第五十五条 指定医療型障害児入所施設は、法定代理受領により指定入所支援に係る障害児入所給付費又は指定障害児入所医療費の支給を受けた場合は、入所給付決定保護者に対し、当該入所給付決定保護者に係る障害児入所給付費及び障害児入所医療費の額を通知しなければならない。
2 指定医療型障害児入所施設は、前条第二項の法定代理受領を行わない指定入所支援に係る費用の額の支払を受けた場合は、その提供した指定入所支援の内容、費用の額その他必要と認められる事項を記載したサービス提供証明書を入所給付決定保護者に対して交付しなければならない。
第五十六条 指定医療型障害児入所施設(主として自閉症児を受け入れるものを除く。)は、あらかじめ、協力歯科医療機関を定めておくよう努めなければならない。

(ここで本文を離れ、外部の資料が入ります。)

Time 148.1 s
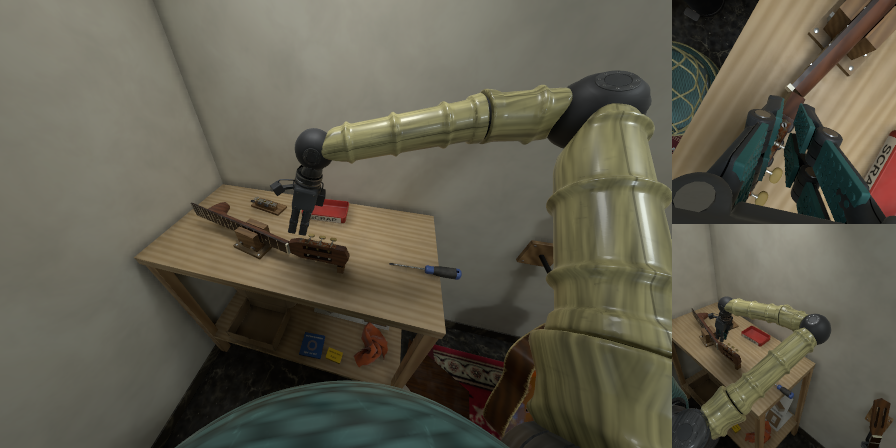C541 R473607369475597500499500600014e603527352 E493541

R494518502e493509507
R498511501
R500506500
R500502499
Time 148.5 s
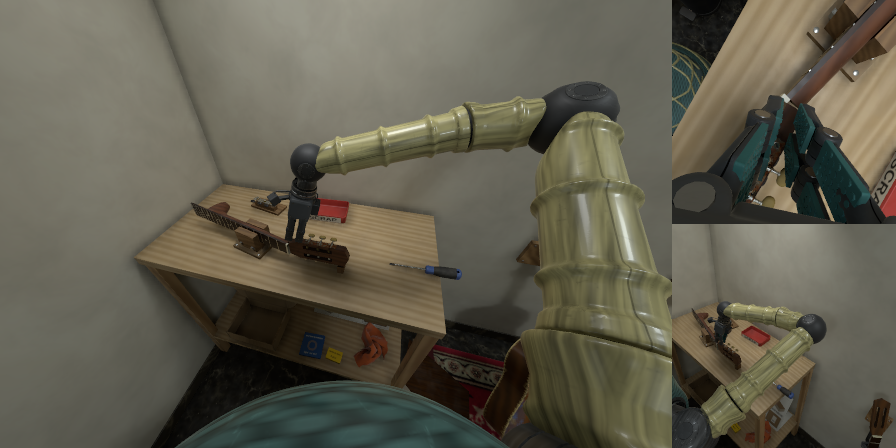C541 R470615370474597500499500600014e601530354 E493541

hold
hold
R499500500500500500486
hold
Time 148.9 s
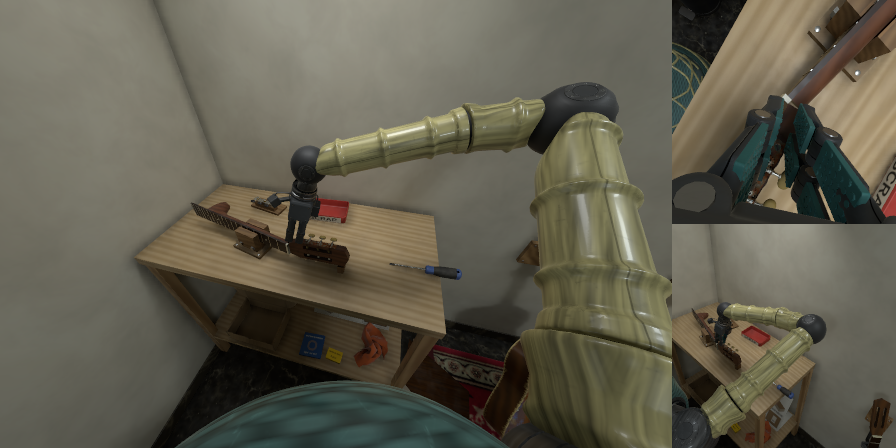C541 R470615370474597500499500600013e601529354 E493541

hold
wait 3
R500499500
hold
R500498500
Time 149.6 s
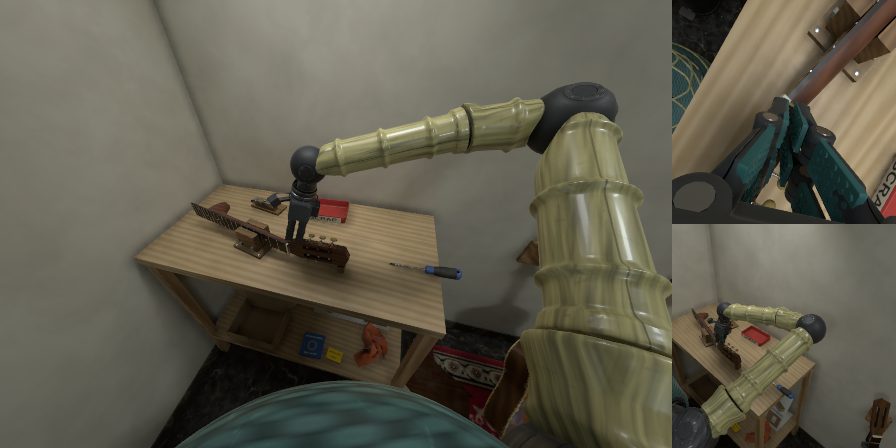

第五十七条 第六条から第十六条まで、第十八条、第二十条から第三十八条まで、第四十条から第四十四条まで、第四十五条第一項、第四十六条から第四十九条まで及び第五十一条の規定は、指定医療型障害児入所施設について準用する。 この場合において、第十六条第二項中「次条」とあるのは「第五十四条」と、第二十九条中「医療機関」とあるのは「他の専門医療機関」と、第三十二条中「障害児入所給付費」とあるのは「障害児入所給付費及び障害児入所医療費」と、第四十条第一項中「前条第一項の協力医療機関及び同条第二項の協力歯科医療機関」とあるのは「第五十六条の協力歯科医療機関」と読み替えるものとする。
第五十八条 指定障害児入所施設等及びその従業者は、作成、保存その他これらに類するもののうち、この府令の規定において書面(書面、書類、文書、謄本、抄本、正本、副本、複本その他文字、図形等人の知覚によって認識することができる情報が記載された紙その他の有体物をいう。以下この条において同じ。)で行うことが規定されている又は想定されるもの(第十条(第五十七条において準用する場合を含む。)、第十四条第一項(第五十七条において準用する場合を含む。)及び次項に規定するものを除く。)については、書面に代えて、当該書面に係る電磁的記録(電子的方式、磁気的方式その他人の知覚によっては認識することができない方式で作られる記録であって、電子計算機による情報処理の用に供されるものをいう。)により行うことができる。
2 指定障害児入所施設等及びその従業者は、交付、説明、同意その他これらに類するもの(以下「交付等」という。)のうち、この府令の規定において書面で行うことが規定されている又は想定されるものについては、当該交付等の相手方の承諾を得て、当該交付等の相手方が障害児又は入所給付決定保護者である場合には当該障害児又は当該入所給付決定保護者に係る障害児の障害の特性に応じた適切な配慮をしつつ、書面に代えて、電磁的方法(電子的方法、磁気的方法その他人の知覚によって認識することができない方法をいう。)によることができる。